Aromaticity is determined by application of the Hückel rule
(4n +
2
pi electrons) without any geometry checks, but with adequate treatment
of tautomeric/mesomeric structures where possible. For example,
1-methyl-2(1H)-pyridone is correctly recognized as aromatic, as well as
cyclopentadienyl anion, tropylium cation, fulvene, tropone, etc.
New in version 0.2: if a molecule contains more than 1024 rings, a
fallback mechanism changes the ring search mode from SAR to SSR (set of
small rings, which is defined as follows: ringsize <= 12 atoms,
no
ring is completely contained in another one). For additional
information, please check the version history description in the source
code.
Starting with versions 0.3d and 0.3f, matchmol supports stereospecific search operations,
either globally or on a per-atom or per-bond basis. Geometric isomers
of the E/Z type (aka cis/trans
isomers) are recognized as well as isomers with chiral centers (R/S
isomers). The latter type of isomer discrimination works with 3D
molfiles (using the XYZ coordinates) and with 2D molfiles (using "up"
and "down" bond notation) in any combination.

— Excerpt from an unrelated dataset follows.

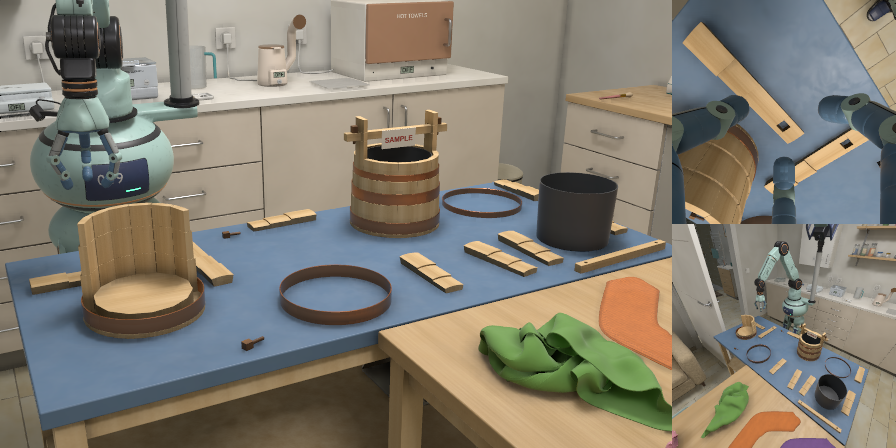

Starting with version 0.4, checkmol supports the generation of hash-based fingerprints
for efficient pre-selection in structure databases. The default values
are as follows: only linear fragments, minimum fragment length: 3
atoms, maximum fragment length: 8 atoms, 2 bits per fragment, total
bitstring length: 512 bits.
Starting with version 0.5, checkmol has an option (-p) to display all
occurrences of all detected functional groups in a molecule by listing
the corresponding "key atoms" (for a graphical representation of all
functional groups with their key atoms, see the document fgtable.pdf).
Windows DLL version
Although the program can be smoothly compiled with Free Pascal on the
Win32 platform as a console application, its encapsulation in a Windows
Dynamic Link Library (DLL) would have specific advantages, such as
seamless integration into database applications like MS Access (using
VBA as the link). Alessandro
Barozza
from PROCOS had
the idea for this
DLL version and he also realized its implementation. Cited from
Alessandro's code header:
WHY?
I needed substructure matching capability.

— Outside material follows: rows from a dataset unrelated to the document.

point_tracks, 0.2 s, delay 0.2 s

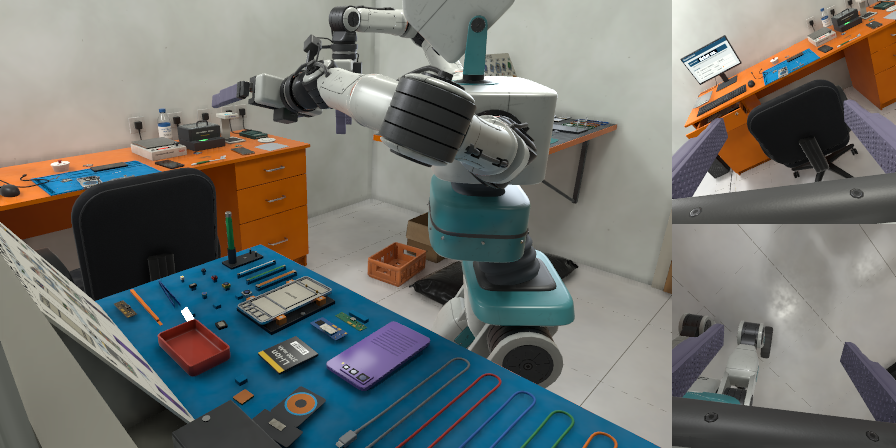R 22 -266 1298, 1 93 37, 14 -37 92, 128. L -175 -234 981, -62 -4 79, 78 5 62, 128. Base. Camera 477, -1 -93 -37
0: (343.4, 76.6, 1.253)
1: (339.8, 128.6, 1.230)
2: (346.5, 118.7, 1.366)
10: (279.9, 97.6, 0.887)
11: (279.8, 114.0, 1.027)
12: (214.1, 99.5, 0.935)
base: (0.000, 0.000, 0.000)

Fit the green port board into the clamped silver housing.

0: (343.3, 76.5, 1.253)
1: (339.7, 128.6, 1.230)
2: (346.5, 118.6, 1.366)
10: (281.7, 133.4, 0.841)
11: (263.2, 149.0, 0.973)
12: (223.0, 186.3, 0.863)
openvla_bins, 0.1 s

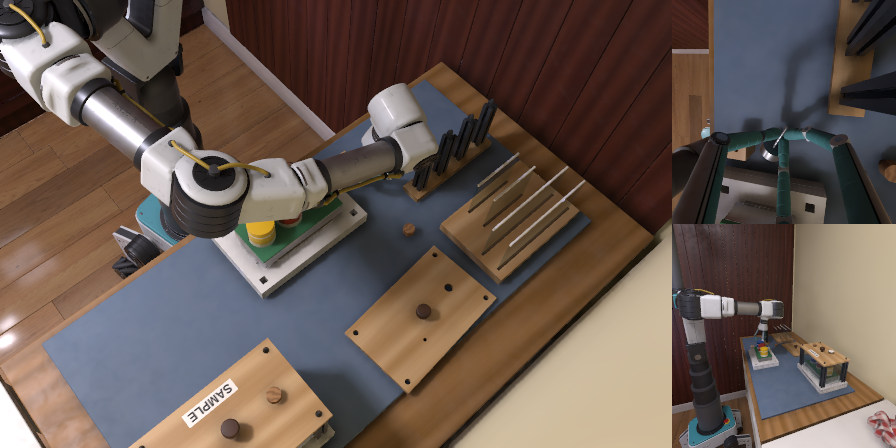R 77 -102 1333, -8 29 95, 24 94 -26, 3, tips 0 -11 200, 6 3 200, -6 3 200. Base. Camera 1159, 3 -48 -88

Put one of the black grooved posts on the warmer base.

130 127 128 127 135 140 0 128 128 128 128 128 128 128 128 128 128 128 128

I needed a dll for using with visual basic or VBA
(MS-Access).
I needed to pass the mol file as string (from a memo field
in a
database
and not as a molfile on the disk)
so... I've modified the original matchmol
A more detailed description of the features of this DLL and how to use
it are given in the header of the source code (see download link
below). Alternatively, you can use the Barsoi DLL, a library based on a
C port of checkmol/matchmol which has been developed as a part of the
pgchem::tigress project by Ernst-Georg Schmid (see below).
Download:
Linux server version
cmmmsrv, a
socket-based
server program providing checkmol/matchmol functionality has been
developed as a replacement for the checkmol/matchmol command-line
program in web-based molecular structure databases and related
applications. Communication of any frontend program (e.g., a PHP
script) with cmmmsrv takes place via sockets instead of shell calls,
thus saving a significant amount of time.
Download:
source code:
cmmmsrv.pas
(400 KB)
compiled Linux (i586) binary:
cmmmsrv.gz
documentation:
readme.txt
examples for using cmmmsrv can be found in the
MolDB5R
package (e.g., in the script incss.php)
Links
- pgchem::tigress
(http://pgfoundry.org/projects/pgchem/)
Pgchem::tigress is a cheminformatics extension to the PostgreSQL DBMS.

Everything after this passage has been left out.